III. İLK DERECE MAHKEMESİ KARARI
İlk Derece Mahkemesinin yukarıda tarih ve sayısı belirtilen kararı ile; yapılan yargılama sırasında dinlenen erkek tanıklarının kadının kusurlu davranışlarının ve evlilik birliğinin sarsılmasına neden olan olaylarında ispat etmesi gerektiği, sunulan delillerde evlilik birliğinin temelinden sarsıldığı sonucuna götürecek bir olgu ve kadının kusuru ispat edilemediğinden açılan davanın reddine karar verilmiştir.
IV. İSTİNAF
A. İstinaf Yoluna Başvuranlar
İlk Derece Mahkemesinin yukarıda belirtilen kararına karşı süresi içinde davacı erkek vekili istinaf başvurusunda bulunulmuştur.
B. İstinaf Sebepleri
Davacı erkek vekili istinaf dilekçesinde; dava dilekçesindeki beyanlarını tekrarlamış, kadının kusurunun ve davanın ispatlandığını, kararın hukuka aykırı olduğunu belirterek kararın kaldırılmasına karar verilmesi için istinaf başvurusunda bulunmuştur.
C. Gerekçe ve Sonuç
Bölge Adliye Mahkemesinin yukarıda tarih ve sayısı belirtilen kararı ile; toplanan delillere göre; Mahkeme karar gerekçesinin dosya kapsamındaki delillerle uyumlu olmadığı, kadının davaya yasal süre içerisinde cevap vermemesi nedeniyle erkeğe kusur yüklenemeyeceği, kadının ortak konutta yaşanan sorunları ailesine yansıtması sebebiyle tartışmalar yaşandığı, bu nedenle kadının ailesinin erkeği tehdit ettiği, kadının ayrıca erkeğe hakaret ettiği ve boşanmak istediğini söylediği, meydana gelen geçimsizliğin evlilik birliğinin temelinden sarsılmasına neden olduğu, boşanmaya yol açan olaylarda kadının tam kusurlu olduğu gerekçesiyle davanın kabulü ile tarafların 4721 sayılı Kanun'un 166 ncı maddesinin birinci fıkrası gereği boşanmalarına, erkek lehine 10.000,00 TL manevî tazminata karar verilmiştir.
V. TEMYİZ
A. Temyiz Yoluna Başvuranlar
Bölge Adliye Mahkemesinin yukarıda belirtilen kararına karşı süresi içinde davalı kadın vekili temyiz isteminde bulunulmuştur.
B. Temyiz Sebepleri
Davalı kadın vekili temyiz dilekçesinde; kadının kusuru olmadan süresinde cevap dilekçesi sunamadığını, buna ilişkin beyanların Mahkemece dikkate alınmayarak müvekkilin hukuki dinlenilme hakkı bertaraf edildiğini, müvekkil ile davacı evlilik birliğini aynı konut içerisinde devam ettirirken boşanma davası ikame edildiğini, dava süresince de müvekkilin ikametgahı, "Uğur Mumcu Mah. 2321 Sk.
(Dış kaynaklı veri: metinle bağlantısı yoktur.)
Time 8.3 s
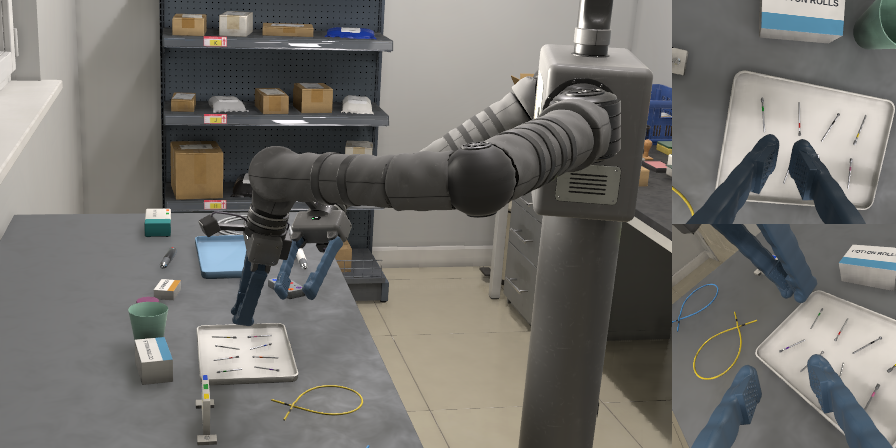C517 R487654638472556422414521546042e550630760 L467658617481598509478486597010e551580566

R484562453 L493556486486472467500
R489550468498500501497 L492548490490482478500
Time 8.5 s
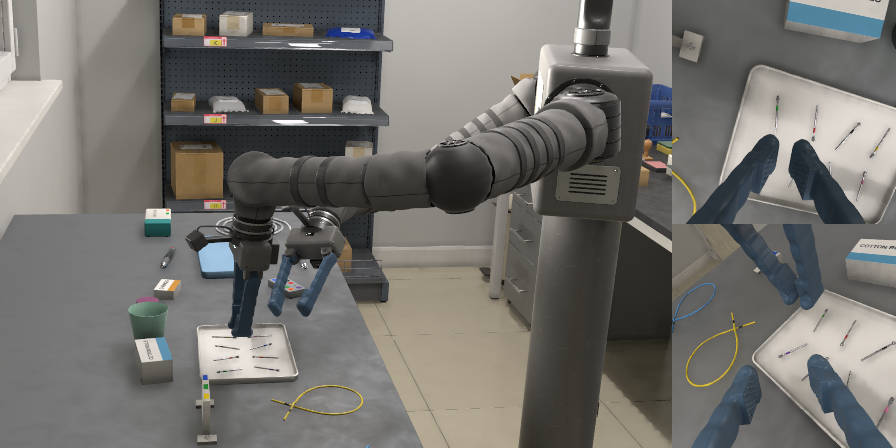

No:17 D:2 Sultangazi/İSTANBUL" adresi olduğu, müvekkile dava dilekçesi usulüne uygun olarak tebliğ edilmediğini; dava aynı evde yaşamaya devam ettiği erkek tarafından ihbar edildiğini, erkek, aynı evde yaşıyor olmalarından faydalanmak suretiyle kadının süresi içerisinde cevap dilekçesini sunmasını engelleyerek kadının hukuki dinlenilme hakkını kullanmasının önünde engel oluşturduğunu, erkeğin kusurlu davranışları nedeniyle evlilik birliğinin sarsıldığını ileri sürerek kusur belirlemesi, kabul edilen dava ve manevî tazminat yönlerinden kararın bozulmasını talep etmiştir.
C. Gerekçe
1. Uyuşmazlık ve Hukuki Nitelendirme
Uyuşmazlık, açılan boşanma davasında taraflar arasında ortak hayatı temelinden sarsacak derecede ve birliğin devamında imkan vermeyecek nitelikte bir geçimsizlik bulunup bulunmadığı, geçimsizlik var ise kusurun kimden kaynaklandığı, kadının hukuki dinlenilme hakkının ihlal edilip edilmediği, davanın kabulünün gerekip gerekmediği, erkek yararına hükmedilen tazminat noktasında toplanmaktadır.
2. İlgili Hukuk
6100 sayılı Hukuk Muhakemeleri Kanunu’nun (6100 sayılı Kanun) 369 uncu maddesinin birinci fıkrası ile 370 ve 371 inci maddeleri. 4721 sayılı Kanun’un 4 üncü, 6 ncı maddesi, 166 ncı maddesinin birinci fıkrası, 174 üncü maddesinin ikinci fıkrası. 6098 sayılı Türk Borçlar Kanunu'nun 50 nci ve 51 inci maddesi.
3. Değerlendirme
1.Bölge adliye mahkemelerinin nihai kararlarının bozulması 6100 sayılı Kanun'un 371 inci maddesinde yer alan sebeplerden birinin varlığı hâlinde mümkündür.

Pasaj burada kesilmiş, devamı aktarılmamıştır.